AI Red Teaming
Systematically testing AI models and systems containing AI models to identify vulnerabilities, biases, and behaviors that pose threats or risks to the systems running or using those models. It can be subdivided into two areas:
- Security Red Teaming: Assessing the robustness of the model and the system containing the model to attacks impacting traditional security properties (e.g., confidentiality, integrity, availability), either of the model itself or the system containing the model. Attacks such as adversarial inputs, model extraction, training data inference and extraction, or prompt injection as used to violate a security property are typically evaluated by a security red team. These activities typically require teams with a traditional security background to leverage findings and evaluate their impact.

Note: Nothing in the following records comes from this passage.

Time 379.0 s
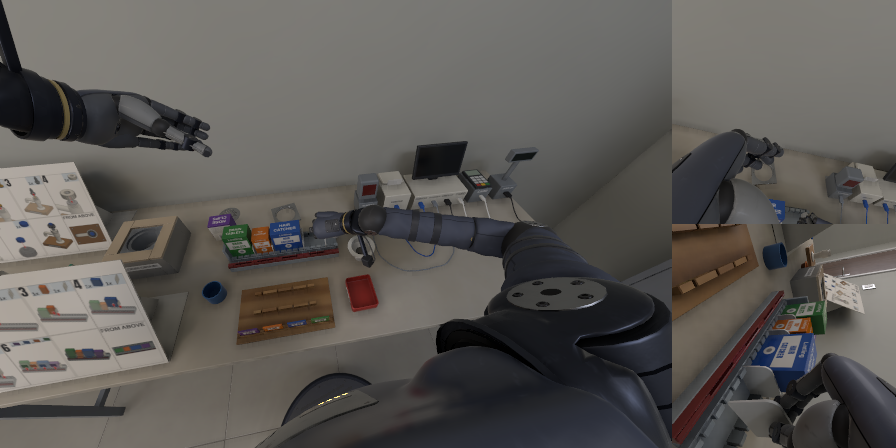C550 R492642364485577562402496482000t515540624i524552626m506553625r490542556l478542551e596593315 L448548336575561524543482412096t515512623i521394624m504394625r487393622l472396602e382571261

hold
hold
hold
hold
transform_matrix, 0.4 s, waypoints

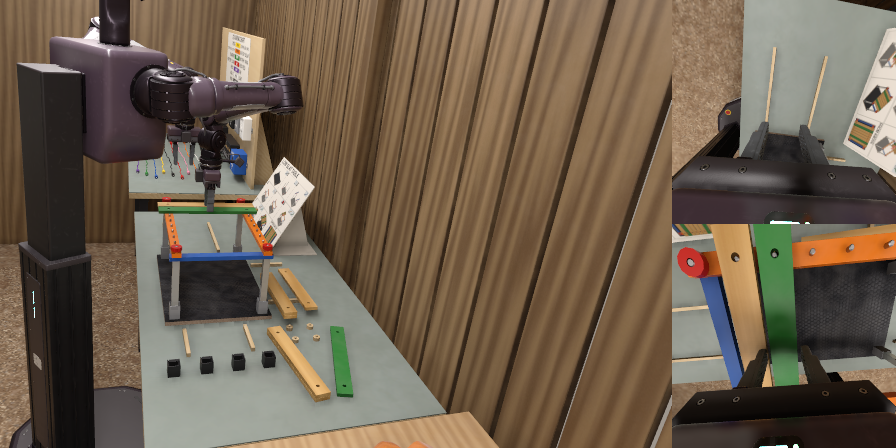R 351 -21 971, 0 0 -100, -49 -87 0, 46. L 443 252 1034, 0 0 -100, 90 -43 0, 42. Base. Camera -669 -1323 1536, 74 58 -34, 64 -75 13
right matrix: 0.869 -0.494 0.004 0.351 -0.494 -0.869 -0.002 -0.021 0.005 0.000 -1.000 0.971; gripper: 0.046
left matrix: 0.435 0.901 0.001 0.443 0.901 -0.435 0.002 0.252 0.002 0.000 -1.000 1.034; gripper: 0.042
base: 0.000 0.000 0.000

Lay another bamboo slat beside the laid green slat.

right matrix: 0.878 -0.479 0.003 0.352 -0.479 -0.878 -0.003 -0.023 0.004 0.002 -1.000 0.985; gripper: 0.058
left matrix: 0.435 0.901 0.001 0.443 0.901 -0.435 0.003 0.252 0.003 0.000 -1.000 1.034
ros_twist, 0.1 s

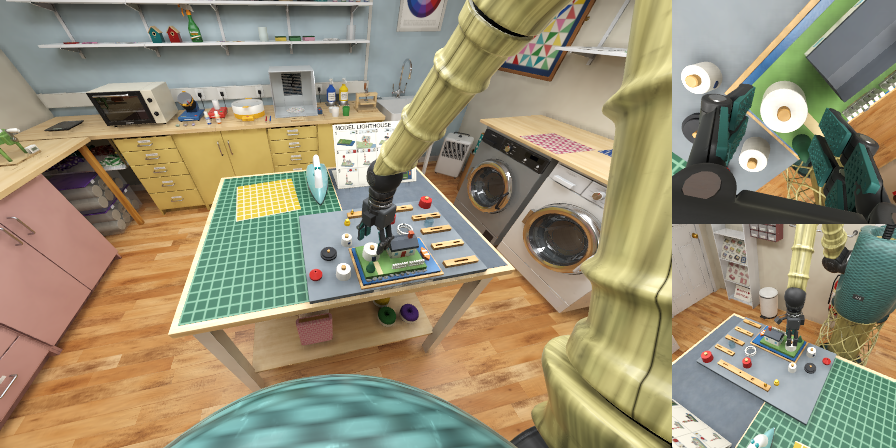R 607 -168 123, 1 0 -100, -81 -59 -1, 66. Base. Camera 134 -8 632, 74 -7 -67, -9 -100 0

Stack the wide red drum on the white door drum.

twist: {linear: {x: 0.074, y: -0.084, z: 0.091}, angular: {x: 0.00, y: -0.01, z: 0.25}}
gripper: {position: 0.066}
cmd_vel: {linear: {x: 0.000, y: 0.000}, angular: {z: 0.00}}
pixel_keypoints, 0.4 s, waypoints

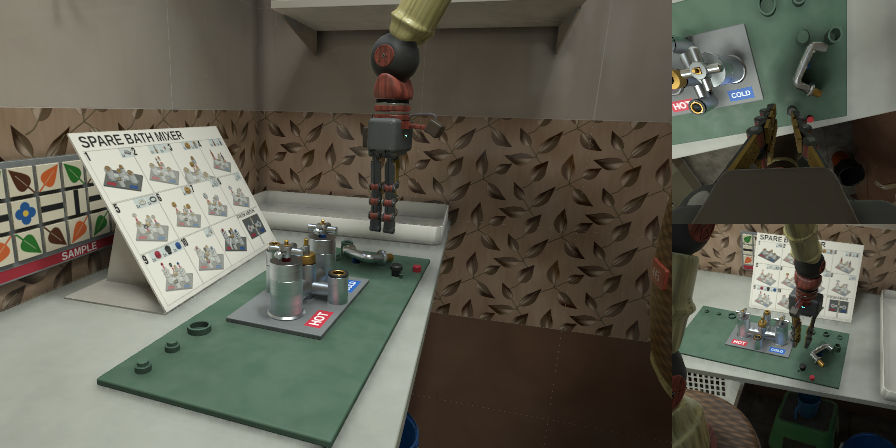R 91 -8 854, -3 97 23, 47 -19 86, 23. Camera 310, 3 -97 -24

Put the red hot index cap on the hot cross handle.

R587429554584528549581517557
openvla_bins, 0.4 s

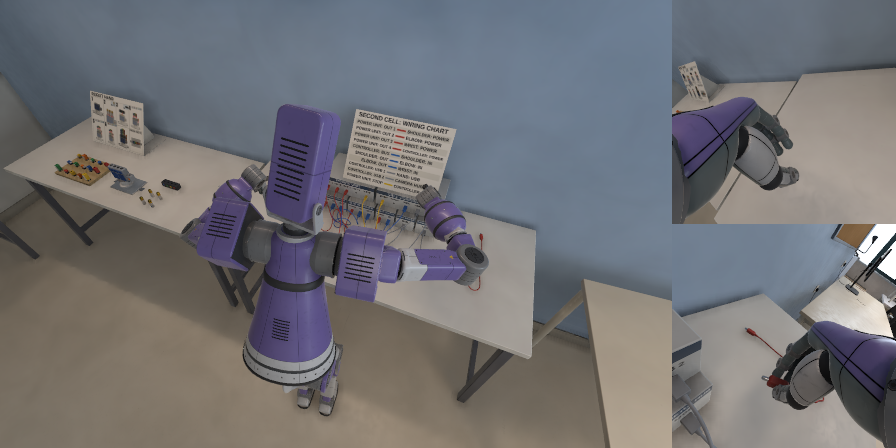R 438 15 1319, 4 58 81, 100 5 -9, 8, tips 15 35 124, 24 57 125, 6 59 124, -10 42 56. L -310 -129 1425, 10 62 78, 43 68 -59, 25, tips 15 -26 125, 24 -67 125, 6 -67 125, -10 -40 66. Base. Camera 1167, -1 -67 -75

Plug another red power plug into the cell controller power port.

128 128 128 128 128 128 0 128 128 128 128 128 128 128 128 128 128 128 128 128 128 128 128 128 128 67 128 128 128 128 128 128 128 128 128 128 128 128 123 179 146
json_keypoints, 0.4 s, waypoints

- Content-based Red Teaming: Assessing the model for unwanted behavior under adversarial manipulation, producing outputs that violate some pre-specified behavior contract for the model, either explicit (e.g., model card) or implicit. These behaviors may include outputs that are offensive, unwanted, or unsafe, including biased or racist productions, instructions on unsafe or illegal activities, making promises on behalf of the model owner, or making decisions based on protected characteristics. Common techniques involve various forms of jailbreaking and guardrail evasion. These activities typically require the support of an ethics team, a legal team, or other similar domain experts to assess the impact of findings.
Care should be taken to specify the specific subdomain of “Red Teaming”: different audiences will often make different assumptions about which form is being referred to.